2.2.2. Bubble Aggregation

B^c and D^c in Eq. (6) correspond to the birth and death terms rate due to aggregation of bubbles of volume V−V′ and volume V′.   

$${\mathrm{B}}^{\mathrm{c}}=0.5{\int }_0^{\mathrm{V}}\mathrm{a}(\mathrm{V}-{\mathrm{V}}^{\prime },{\mathrm{V}}^{\prime })\mathrm{n}(\mathrm{V}-{\mathrm{V}}^{\prime })\mathrm{n}({\mathrm{V}}^{\prime })\mathrm{d}{\mathrm{V}}^{\prime }$$(11)

  

$${\mathrm{D}}^{\mathrm{c}}={\int }_0^{\infty }\mathrm{a}(\mathrm{V},{\mathrm{V}}^{\prime })\mathrm{n}(\mathrm{V})\mathrm{n}({\mathrm{V}}^{\prime })\mathrm{d}{\mathrm{V}}^{\prime }$$(12)

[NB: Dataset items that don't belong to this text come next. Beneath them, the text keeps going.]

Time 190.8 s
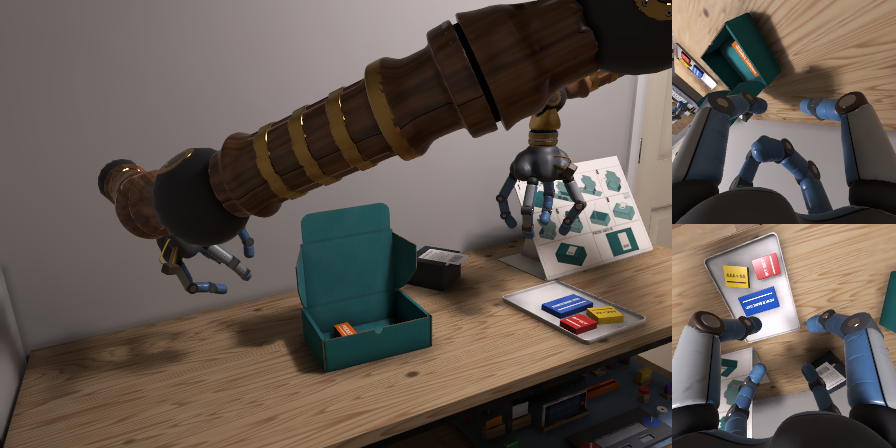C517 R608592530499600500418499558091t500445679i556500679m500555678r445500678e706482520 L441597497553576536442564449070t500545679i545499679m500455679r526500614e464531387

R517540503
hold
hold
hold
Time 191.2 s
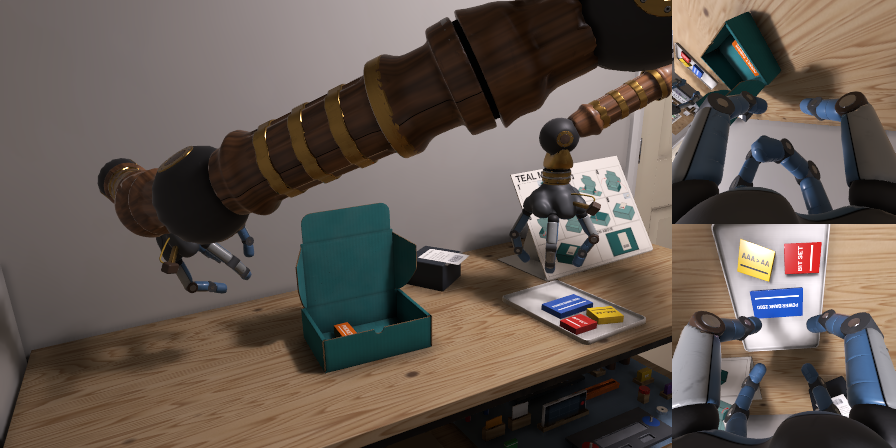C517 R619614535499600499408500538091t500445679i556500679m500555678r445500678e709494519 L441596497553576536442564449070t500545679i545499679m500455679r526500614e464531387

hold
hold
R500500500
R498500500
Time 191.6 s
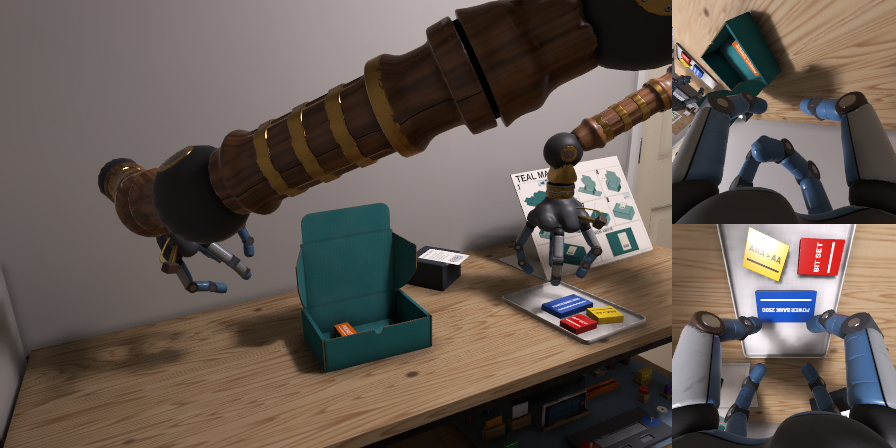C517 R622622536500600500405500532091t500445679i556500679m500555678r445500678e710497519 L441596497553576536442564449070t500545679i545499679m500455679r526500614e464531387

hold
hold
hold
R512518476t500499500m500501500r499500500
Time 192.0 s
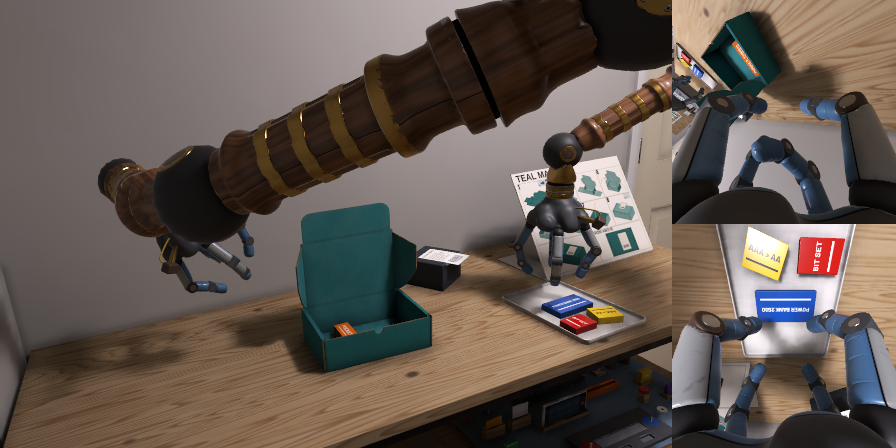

The aggregation kernel,²⁷⁾ a_c (m³s⁻¹) is the product of the binary collision frequency for bubbles of volume V_i and V_j, ω_c (V_i,V_j) and collision probability λ_c,   

$${\mathrm{a}}_{\mathrm{c}}={\omega }_{\mathrm{c}}({\mathrm{V}}_{\mathrm{i}},{\mathrm{V}}_{\mathrm{j}}){\lambda }_{\mathrm{c}}({\mathrm{V}}_{\mathrm{i}},{\mathrm{V}}_{\mathrm{j}})$$(13)

where   

$${\omega }_{\mathrm{c}}=\frac{\pi }{4}({\mathrm{L}}_{\mathrm{i}}+{\mathrm{L}}_{\mathrm{j}}){\mathrm{n}}_{\mathrm{i}}{\mathrm{n}}_{\mathrm{j}}{\overline{\mathrm{u}}}_{\mathrm{i}\mathrm{j}}$$(14)

and the characteristic velocity of bubble collision,   

$${\overline{\mathrm{u}}}_{\mathrm{i}\mathrm{j}}=1.43{\epsilon }^{1/3}{\left({\mathrm{L}}_{\mathrm{i}}^{2/3}+{\mathrm{L}}_{\mathrm{j}}^{2/3}\right)}^{0.5}$$(15)

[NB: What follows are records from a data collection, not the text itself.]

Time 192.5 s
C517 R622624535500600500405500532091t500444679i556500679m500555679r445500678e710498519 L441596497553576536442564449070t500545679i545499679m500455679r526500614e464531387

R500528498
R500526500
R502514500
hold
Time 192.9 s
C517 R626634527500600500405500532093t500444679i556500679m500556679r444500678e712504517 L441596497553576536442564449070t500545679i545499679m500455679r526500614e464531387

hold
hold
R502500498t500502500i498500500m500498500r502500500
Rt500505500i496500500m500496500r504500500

The collision probability is   

$${\lambda }_{\mathrm{c}}=exp\left\{-\frac{{\left\{0.75{\left[1+({\mathrm{L}}_{\mathrm{i}}/{\mathrm{L}}_{\mathrm{j}})\right]}^2\left[1+{({\mathrm{L}}_{\mathrm{i}}/{\mathrm{L}}_{\mathrm{j}})}^3\right]\right\}}^2}{({\rho }_{\mathrm{g}}/{\rho }_{\mathrm{l}}+0.5{)}^{0.5}{(1+{\mathrm{L}}_{\mathrm{i}}/{\mathrm{L}}_{\mathrm{j}})}^3}\mathrm{W}{\mathrm{e}}^{0.5}\right\}$$(16)

with Weber number   

$$\mathrm{W}\mathrm{e}=\frac{{\rho }_{\mathrm{l}}{\mathrm{L}}_{\mathrm{i}}{\overline{\mathrm{u}}}_{\mathrm{i}\mathrm{j}}^2}{\sigma }$$(17)

where σ=surface tension.

The sauter mean diameter is given by   

$${\mathrm{d}}_{\mathrm{S}\mathrm{M}}=\frac{\sum {\mathrm{N}}_{\mathrm{i}}{\mathrm{L}}_{\mathrm{i}}^3}{\sum {\mathrm{N}}_{\mathrm{i}}{\mathrm{L}}_{\mathrm{i}}^2}$$(18)

2.3. Mass Transfer Model

The reversible transfer of atomic hydrogen dissolved in molten steel to gaseous molecular hydrogen is described by the equation   

$$\left[\text{H}\right]\rightleftharpoons \frac{1}{2}{\text{H}}_2$$(19)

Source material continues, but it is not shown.